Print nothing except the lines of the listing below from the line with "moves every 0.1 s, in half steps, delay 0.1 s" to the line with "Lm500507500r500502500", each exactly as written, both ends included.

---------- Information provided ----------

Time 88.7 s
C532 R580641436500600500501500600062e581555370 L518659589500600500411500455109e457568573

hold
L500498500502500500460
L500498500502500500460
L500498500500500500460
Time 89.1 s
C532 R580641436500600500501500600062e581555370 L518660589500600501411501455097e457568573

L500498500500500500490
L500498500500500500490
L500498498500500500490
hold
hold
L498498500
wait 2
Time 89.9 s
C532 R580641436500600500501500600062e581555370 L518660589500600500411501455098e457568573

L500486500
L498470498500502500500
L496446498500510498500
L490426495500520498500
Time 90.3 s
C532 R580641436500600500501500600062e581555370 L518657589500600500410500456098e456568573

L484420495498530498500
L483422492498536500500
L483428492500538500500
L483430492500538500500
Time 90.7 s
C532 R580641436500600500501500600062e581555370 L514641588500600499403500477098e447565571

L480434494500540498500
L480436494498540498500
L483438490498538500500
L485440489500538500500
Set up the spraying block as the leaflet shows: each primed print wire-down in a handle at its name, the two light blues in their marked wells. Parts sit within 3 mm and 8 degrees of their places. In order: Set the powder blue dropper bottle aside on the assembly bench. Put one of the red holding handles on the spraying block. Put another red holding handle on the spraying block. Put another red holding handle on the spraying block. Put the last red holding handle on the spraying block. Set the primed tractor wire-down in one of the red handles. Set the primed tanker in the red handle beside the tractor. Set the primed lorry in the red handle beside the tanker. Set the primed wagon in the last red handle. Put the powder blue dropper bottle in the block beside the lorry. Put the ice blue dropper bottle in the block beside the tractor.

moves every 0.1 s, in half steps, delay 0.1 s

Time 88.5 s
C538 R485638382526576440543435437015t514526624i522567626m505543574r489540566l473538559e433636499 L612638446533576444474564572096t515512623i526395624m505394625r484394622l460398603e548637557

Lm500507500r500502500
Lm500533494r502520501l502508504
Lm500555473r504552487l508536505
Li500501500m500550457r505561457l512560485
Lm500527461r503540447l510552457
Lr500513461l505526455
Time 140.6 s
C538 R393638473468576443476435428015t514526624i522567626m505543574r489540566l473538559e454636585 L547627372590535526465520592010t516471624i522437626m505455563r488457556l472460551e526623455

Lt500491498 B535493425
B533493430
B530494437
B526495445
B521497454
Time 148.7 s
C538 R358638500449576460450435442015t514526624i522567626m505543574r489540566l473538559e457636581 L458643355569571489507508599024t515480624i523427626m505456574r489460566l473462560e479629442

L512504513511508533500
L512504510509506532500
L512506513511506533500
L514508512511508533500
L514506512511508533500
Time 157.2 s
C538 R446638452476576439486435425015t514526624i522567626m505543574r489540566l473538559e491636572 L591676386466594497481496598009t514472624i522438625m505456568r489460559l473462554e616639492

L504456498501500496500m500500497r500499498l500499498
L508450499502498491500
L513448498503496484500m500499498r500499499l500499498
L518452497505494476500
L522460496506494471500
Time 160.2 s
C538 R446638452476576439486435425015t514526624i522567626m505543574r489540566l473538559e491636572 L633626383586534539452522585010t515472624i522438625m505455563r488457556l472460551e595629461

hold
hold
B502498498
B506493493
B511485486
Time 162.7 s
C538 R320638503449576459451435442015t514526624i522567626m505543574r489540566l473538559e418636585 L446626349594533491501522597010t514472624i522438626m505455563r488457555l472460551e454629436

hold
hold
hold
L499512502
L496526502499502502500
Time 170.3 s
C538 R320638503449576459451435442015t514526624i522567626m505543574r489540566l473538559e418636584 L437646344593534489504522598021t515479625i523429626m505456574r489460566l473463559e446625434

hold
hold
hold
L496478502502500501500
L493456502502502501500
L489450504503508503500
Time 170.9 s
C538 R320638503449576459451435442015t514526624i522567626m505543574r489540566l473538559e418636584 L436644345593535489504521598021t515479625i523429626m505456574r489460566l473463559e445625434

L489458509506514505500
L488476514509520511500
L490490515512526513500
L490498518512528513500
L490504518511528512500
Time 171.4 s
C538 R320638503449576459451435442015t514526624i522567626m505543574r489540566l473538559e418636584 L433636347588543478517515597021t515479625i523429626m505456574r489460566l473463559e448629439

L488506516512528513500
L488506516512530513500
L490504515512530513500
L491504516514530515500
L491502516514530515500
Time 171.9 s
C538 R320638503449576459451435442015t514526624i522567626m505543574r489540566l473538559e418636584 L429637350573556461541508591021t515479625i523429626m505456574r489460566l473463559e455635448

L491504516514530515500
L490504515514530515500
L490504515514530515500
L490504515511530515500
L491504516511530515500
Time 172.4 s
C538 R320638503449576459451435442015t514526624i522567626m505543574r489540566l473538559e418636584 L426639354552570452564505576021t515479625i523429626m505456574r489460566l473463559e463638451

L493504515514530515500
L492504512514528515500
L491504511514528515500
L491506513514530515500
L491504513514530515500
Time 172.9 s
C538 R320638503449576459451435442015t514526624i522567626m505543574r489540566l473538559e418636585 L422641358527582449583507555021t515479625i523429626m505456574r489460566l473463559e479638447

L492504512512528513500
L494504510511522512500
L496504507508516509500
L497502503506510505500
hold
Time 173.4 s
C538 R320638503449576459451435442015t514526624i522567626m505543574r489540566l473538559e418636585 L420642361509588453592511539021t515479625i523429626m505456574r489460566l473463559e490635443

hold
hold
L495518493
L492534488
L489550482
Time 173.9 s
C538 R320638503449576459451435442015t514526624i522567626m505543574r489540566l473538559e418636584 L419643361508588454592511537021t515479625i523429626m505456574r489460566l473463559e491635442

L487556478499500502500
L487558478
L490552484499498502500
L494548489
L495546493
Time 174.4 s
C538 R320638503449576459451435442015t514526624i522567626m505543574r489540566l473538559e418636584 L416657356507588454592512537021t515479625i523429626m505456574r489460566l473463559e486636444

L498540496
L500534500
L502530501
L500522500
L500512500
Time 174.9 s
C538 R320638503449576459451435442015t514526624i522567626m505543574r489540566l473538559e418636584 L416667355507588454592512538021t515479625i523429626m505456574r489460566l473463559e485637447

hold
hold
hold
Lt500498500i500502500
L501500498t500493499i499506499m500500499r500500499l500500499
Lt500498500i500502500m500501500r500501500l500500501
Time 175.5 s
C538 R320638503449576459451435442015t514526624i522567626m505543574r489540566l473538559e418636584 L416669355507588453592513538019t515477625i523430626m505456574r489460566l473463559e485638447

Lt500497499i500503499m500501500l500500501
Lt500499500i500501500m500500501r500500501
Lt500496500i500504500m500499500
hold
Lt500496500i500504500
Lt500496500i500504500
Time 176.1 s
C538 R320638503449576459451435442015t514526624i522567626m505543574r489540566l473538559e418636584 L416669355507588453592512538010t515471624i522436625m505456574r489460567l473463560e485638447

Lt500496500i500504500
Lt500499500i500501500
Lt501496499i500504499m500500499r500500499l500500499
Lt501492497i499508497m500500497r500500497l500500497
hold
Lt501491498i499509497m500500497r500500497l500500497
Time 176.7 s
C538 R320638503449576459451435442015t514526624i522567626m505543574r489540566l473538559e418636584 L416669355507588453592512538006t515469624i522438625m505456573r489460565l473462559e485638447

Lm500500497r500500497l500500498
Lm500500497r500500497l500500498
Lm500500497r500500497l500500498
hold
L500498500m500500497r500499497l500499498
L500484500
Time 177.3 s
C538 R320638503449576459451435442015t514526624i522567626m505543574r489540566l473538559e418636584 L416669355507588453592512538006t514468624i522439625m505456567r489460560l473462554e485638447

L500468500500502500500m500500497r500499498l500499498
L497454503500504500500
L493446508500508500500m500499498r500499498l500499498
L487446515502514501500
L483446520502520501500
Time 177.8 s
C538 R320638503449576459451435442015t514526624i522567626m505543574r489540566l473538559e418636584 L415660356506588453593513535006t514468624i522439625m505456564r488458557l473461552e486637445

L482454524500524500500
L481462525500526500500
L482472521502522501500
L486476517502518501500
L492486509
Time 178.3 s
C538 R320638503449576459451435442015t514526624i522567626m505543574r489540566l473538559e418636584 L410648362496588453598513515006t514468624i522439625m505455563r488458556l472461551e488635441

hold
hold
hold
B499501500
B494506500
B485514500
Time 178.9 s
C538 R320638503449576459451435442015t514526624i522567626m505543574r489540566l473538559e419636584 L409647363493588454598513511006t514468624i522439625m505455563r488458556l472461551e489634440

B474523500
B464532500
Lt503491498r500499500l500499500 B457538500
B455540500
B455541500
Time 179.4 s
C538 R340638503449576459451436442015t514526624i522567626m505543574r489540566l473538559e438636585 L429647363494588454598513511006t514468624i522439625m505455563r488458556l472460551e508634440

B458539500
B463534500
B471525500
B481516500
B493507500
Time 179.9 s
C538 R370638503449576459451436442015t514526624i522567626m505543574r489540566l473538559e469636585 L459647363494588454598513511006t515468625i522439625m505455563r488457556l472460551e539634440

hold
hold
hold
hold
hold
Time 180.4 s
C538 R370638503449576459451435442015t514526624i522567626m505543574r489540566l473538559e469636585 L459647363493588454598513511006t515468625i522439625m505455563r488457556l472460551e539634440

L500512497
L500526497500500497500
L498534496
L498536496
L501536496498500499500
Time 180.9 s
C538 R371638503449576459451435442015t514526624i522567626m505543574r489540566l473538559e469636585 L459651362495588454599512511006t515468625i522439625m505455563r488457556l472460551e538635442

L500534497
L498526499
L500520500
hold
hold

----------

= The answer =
moves every 0.1 s, in half steps, delay 0.1 s

Time 88.5 s
C538 R485638382526576440543435437015t514526624i522567626m505543574r489540566l473538559e433636499 L612638446533576444474564572096t515512623i526395624m505394625r484394622l460398603e548637557

Lm500507500r500502500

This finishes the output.